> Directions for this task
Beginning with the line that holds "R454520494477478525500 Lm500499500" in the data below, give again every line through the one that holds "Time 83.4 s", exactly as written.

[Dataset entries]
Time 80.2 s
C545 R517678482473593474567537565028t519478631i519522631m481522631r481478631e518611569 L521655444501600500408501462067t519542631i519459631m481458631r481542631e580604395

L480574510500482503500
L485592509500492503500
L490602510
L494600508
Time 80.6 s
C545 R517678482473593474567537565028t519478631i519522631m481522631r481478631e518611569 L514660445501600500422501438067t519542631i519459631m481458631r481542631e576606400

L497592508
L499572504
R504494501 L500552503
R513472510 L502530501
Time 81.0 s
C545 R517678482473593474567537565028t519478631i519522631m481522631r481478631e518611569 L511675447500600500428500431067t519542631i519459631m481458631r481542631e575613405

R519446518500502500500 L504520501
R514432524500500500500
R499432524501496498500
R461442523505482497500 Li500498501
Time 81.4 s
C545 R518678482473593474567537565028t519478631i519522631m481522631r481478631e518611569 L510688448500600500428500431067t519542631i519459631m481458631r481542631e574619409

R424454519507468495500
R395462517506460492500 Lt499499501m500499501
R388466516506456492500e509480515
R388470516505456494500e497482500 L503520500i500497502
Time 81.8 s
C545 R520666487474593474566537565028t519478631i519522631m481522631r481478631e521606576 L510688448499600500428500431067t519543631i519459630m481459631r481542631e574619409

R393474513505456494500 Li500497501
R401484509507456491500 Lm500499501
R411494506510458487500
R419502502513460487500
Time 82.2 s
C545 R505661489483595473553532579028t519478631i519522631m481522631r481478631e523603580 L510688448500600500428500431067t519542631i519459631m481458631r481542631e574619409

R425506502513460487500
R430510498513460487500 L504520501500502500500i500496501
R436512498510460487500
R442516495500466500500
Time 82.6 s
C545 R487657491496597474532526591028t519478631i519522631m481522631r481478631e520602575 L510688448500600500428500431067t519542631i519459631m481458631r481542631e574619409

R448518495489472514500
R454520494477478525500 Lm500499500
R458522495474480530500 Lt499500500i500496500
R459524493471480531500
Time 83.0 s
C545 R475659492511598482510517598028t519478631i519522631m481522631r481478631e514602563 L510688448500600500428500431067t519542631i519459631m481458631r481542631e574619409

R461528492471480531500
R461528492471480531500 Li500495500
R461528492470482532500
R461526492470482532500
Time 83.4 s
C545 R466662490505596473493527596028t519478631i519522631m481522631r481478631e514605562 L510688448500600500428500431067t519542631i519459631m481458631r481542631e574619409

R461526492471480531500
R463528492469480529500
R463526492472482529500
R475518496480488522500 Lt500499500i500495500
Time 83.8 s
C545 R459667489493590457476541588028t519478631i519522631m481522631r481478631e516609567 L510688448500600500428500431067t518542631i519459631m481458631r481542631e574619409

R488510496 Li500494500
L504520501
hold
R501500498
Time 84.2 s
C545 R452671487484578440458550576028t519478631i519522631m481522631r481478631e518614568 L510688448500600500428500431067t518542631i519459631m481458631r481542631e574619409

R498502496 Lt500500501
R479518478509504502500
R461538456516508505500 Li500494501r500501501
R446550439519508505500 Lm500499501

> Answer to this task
R454520494477478525500 Lm500499500
R458522495474480530500 Lt499500500i500496500
R459524493471480531500
Time 83.0 s
C545 R475659492511598482510517598028t519478631i519522631m481522631r481478631e514602563 L510688448500600500428500431067t519542631i519459631m481458631r481542631e574619409

R461528492471480531500
R461528492471480531500 Li500495500
R461528492470482532500
R461526492470482532500
Time 83.4 s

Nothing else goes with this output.